Uma Maheswara Rao G reassigned HDDS-11485:
------------------------------------------

    Assignee: Rishabh Patel

> Datanode doesn't report volume unhealthy when V3 DB folder doesn't exist
> ------------------------------------------------------------------------
>
>                 Key: HDDS-11485
>                 URL: https://issues.apache.org/jira/browse/HDDS-11485
>             Project: Apache Ozone
>          Issue Type: Bug
>            Reporter: Duong
>            Assignee: Rishabh Patel
>            Priority: Major
>              Labels: pull-request-available
>
> Tried a simple test in a running cluster, I go to one datanode volume 
> directory, delete the datastore folder (the "DS-<storage id>") under the 
> parent folder "CID-<cluster id>".
> {code:java}
>  <Volume-Root>
>    |-CID-7c19eaaf-701a-4758-b221-9b0de17c0547
>    |---DS-0f05073c-0f96-47e4-a335-f4aa67f20e2c
>    |-----container.db
>    |-----db.checkpoints
>    |-----db.snapshots
>    |-------checkpointState
>    |---tmp
>    |-----deleted-containers
>    |-----disk-check
>  |-VERSION {code}
> and restart the datanode. The result is, when the datanode is up, it finds 
> out that the datastore folder is missing...
> {code:java}
> 2024-09-24 10:32:13 2024-09-24 17:32:13,078 
> [ForkJoinPool.commonPool-worker-19] ERROR ozoneimpl.OzoneContainer: Load db 
> store for HddsVolume /data/hdds/hdds failed
> 2024-09-24 10:32:13 java.io.IOException: Db parent dir 
> /data/hdds/hdds/CID-7c19eaaf-701a-4758-b221-9b0de17c0547/DS-0f05073c-0f96-47e4-a335-f4aa67f20e2c
>  not found for HddsVolume: /data/hdds/hdds
> 2024-09-24 10:32:13     at 
> org.apache.hadoop.ozone.container.common.volume.HddsVolume.loadDbStore(HddsVolume.java:369)

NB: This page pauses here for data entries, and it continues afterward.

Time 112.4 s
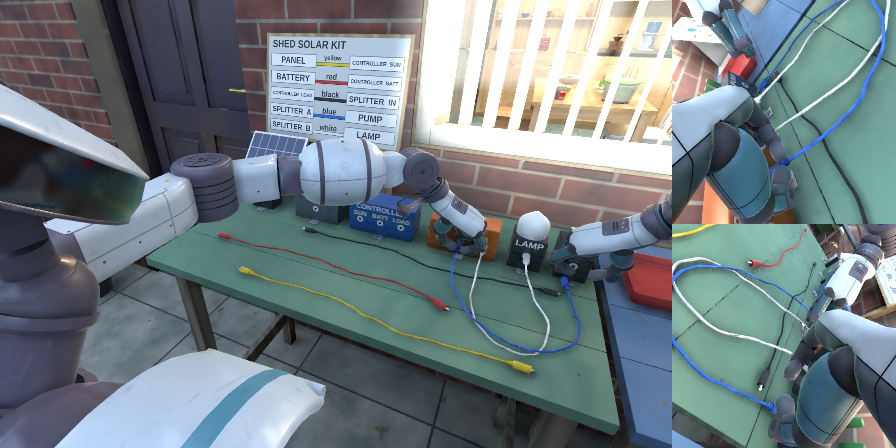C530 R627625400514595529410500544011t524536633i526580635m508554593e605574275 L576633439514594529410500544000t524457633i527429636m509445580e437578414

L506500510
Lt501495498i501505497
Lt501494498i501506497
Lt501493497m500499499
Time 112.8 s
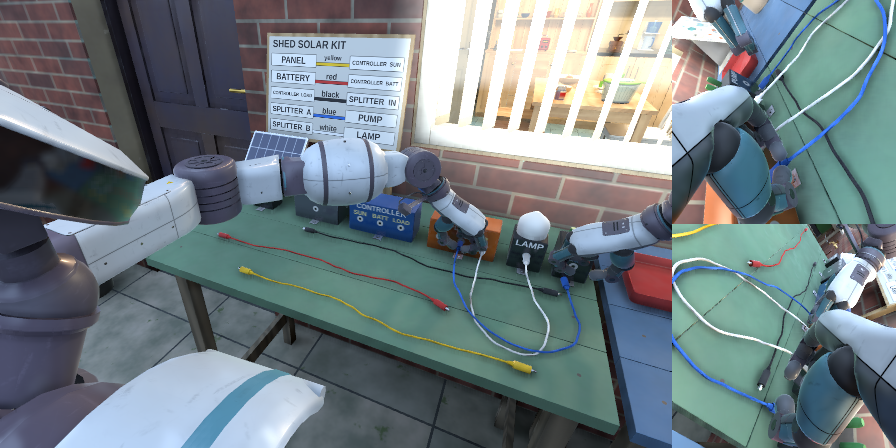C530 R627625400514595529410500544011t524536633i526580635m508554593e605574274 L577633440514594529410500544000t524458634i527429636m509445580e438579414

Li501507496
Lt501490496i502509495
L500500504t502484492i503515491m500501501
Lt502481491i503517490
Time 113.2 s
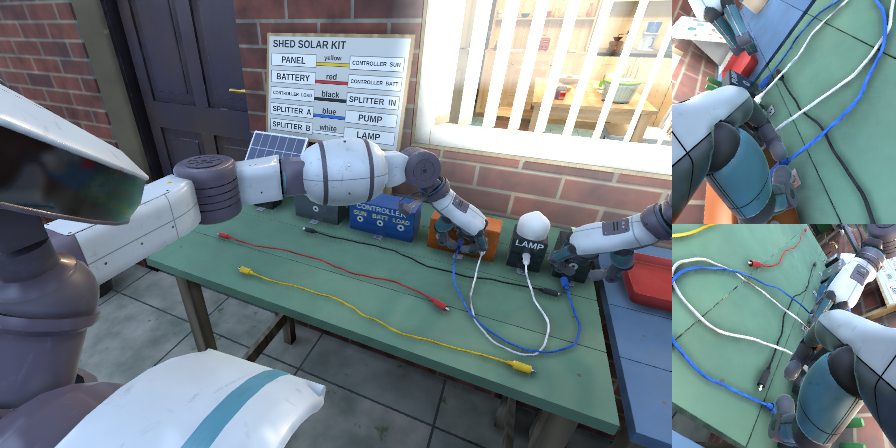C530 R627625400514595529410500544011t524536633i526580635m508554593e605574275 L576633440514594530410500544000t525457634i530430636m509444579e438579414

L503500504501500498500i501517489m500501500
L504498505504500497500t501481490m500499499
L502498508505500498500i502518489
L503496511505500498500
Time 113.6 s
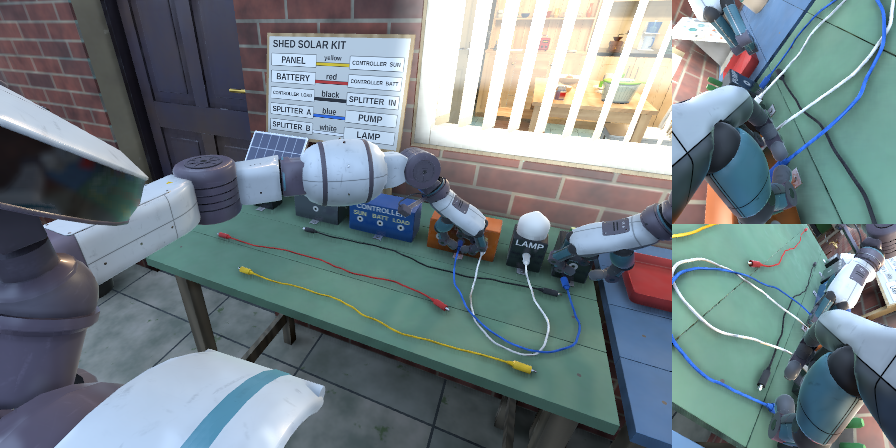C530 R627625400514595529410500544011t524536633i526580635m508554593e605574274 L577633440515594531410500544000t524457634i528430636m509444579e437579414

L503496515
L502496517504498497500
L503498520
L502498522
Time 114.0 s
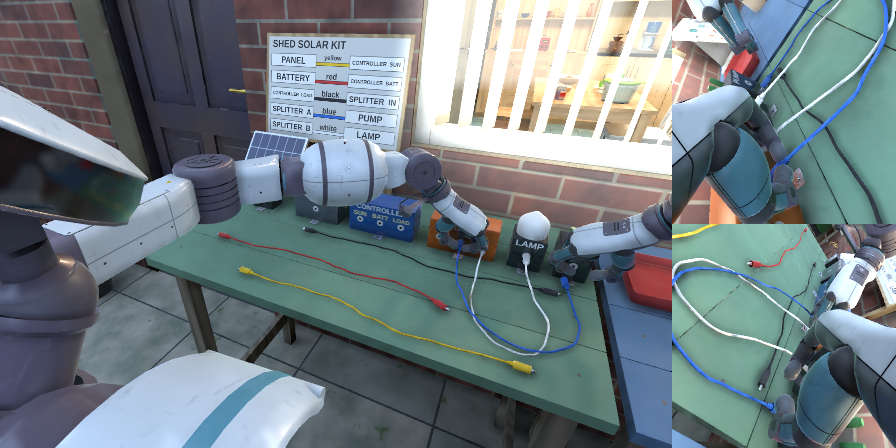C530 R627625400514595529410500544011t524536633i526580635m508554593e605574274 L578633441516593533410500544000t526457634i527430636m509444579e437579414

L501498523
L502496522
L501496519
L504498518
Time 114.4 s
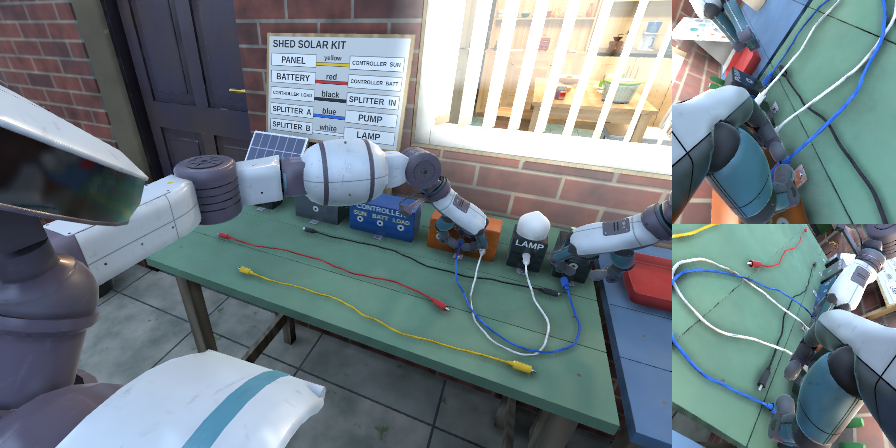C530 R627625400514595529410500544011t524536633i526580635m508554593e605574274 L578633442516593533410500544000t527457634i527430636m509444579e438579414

> 2024-09-24 10:32:13     at 
> org.apache.hadoop.ozone.container.common.utils.HddsVolumeUtil.loadVolume(HddsVolumeUtil.java:111)
> 2024-09-24 10:32:13     at 
> org.apache.hadoop.ozone.container.common.utils.HddsVolumeUtil.lambda$loadAllHddsVolumeDbStore$0(HddsVolumeUtil.java:97)
> 2024-09-24 10:32:13     at 
> java.base/java.util.concurrent.CompletableFuture$AsyncRun.run(CompletableFuture.java:1736)
> 2024-09-24 10:32:13     at 
> java.base/java.util.concurrent.CompletableFuture$AsyncRun.exec(CompletableFuture.java:1728)
> 2024-09-24 10:32:13     at 
> java.base/java.util.concurrent.ForkJoinTask.doExec(ForkJoinTask.java:290)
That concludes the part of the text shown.